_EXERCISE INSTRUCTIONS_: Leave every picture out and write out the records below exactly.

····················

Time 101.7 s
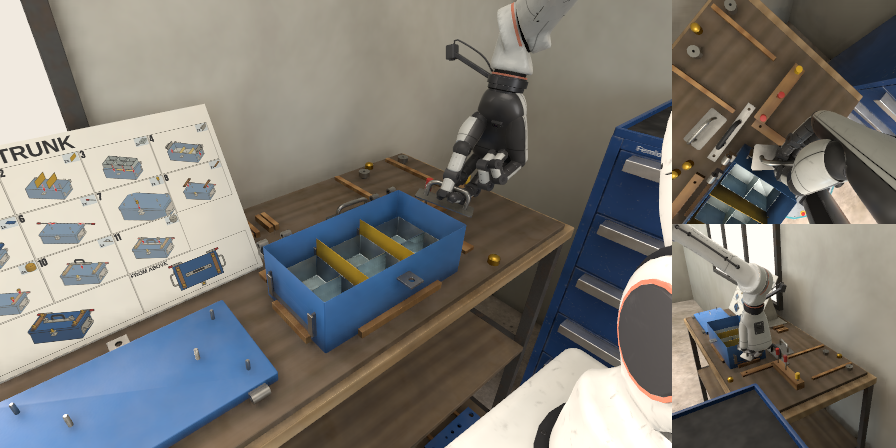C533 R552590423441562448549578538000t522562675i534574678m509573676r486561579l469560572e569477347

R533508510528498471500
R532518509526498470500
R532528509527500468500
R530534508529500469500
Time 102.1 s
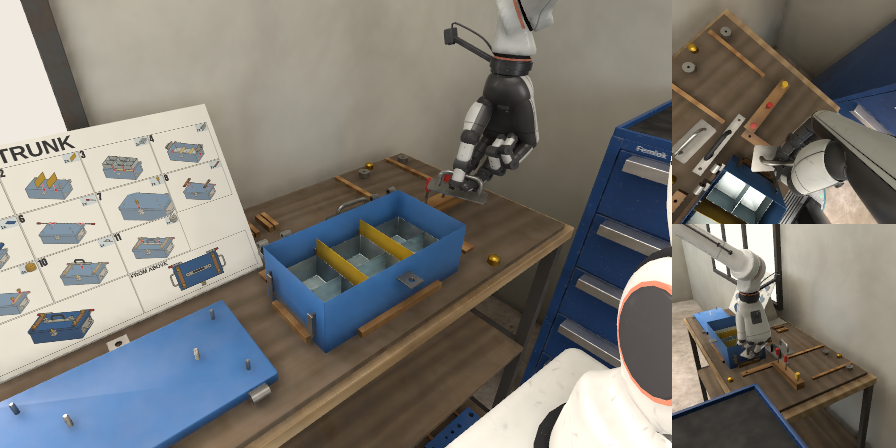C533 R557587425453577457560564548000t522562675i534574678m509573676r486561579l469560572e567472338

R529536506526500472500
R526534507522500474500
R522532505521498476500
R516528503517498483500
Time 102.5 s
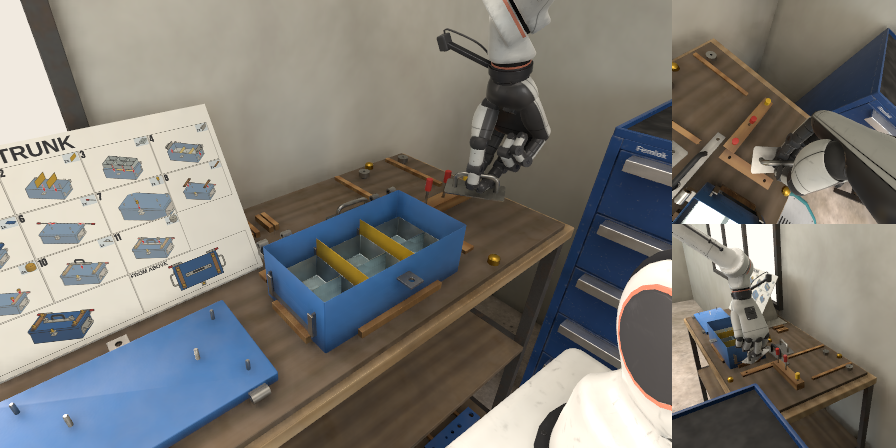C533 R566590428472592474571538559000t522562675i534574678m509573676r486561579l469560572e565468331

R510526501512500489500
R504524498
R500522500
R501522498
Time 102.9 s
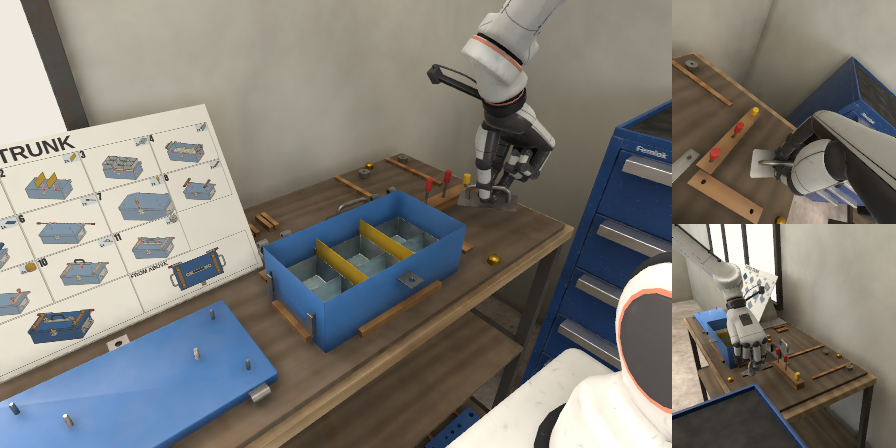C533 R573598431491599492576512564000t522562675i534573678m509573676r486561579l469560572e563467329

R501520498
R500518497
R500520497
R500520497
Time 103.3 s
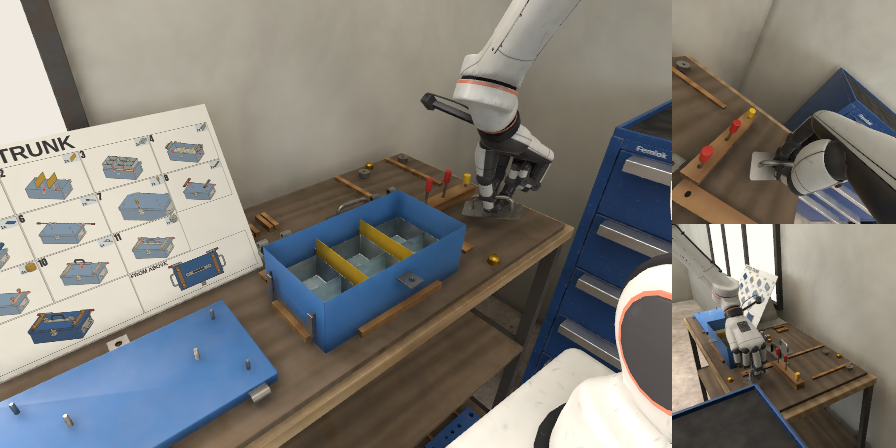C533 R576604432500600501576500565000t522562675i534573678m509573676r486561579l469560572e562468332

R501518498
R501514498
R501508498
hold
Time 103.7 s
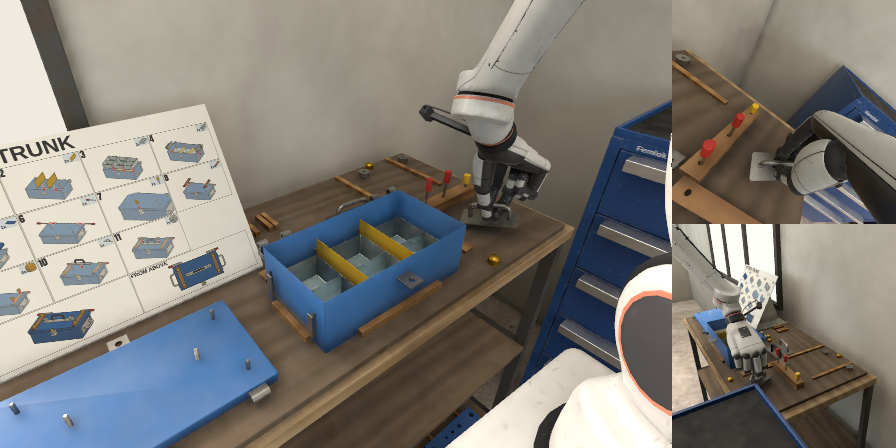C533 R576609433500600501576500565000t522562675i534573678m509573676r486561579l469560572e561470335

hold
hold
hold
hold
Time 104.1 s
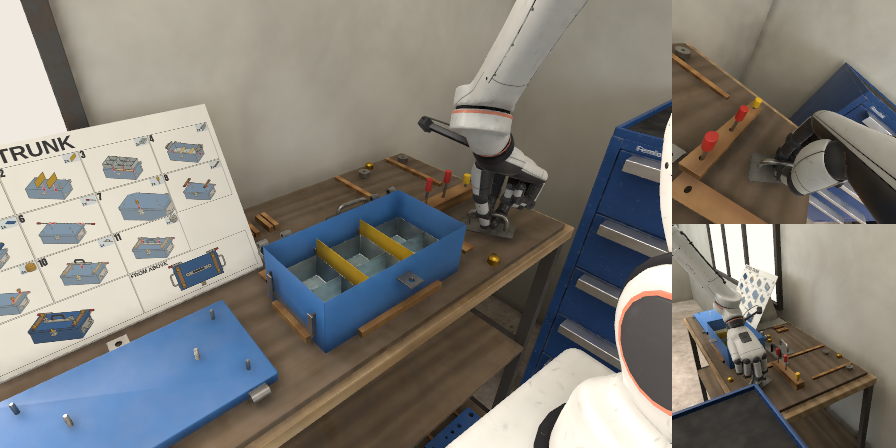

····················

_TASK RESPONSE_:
Time 101.7 s
C533 R552590423441562448549578538000t522562675i534574678m509573676r486561579l469560572e569477347

R533508510528498471500
R532518509526498470500
R532528509527500468500
R530534508529500469500
Time 102.1 s
C533 R557587425453577457560564548000t522562675i534574678m509573676r486561579l469560572e567472338

R529536506526500472500
R526534507522500474500
R522532505521498476500
R516528503517498483500
Time 102.5 s
C533 R566590428472592474571538559000t522562675i534574678m509573676r486561579l469560572e565468331

R510526501512500489500
R504524498
R500522500
R501522498
Time 102.9 s
C533 R573598431491599492576512564000t522562675i534573678m509573676r486561579l469560572e563467329

R501520498
R500518497
R500520497
R500520497
Time 103.3 s
C533 R576604432500600501576500565000t522562675i534573678m509573676r486561579l469560572e562468332

R501518498
R501514498
R501508498
hold
Time 103.7 s
C533 R576609433500600501576500565000t522562675i534573678m509573676r486561579l469560572e561470335

hold
hold
hold
hold
Time 104.1 s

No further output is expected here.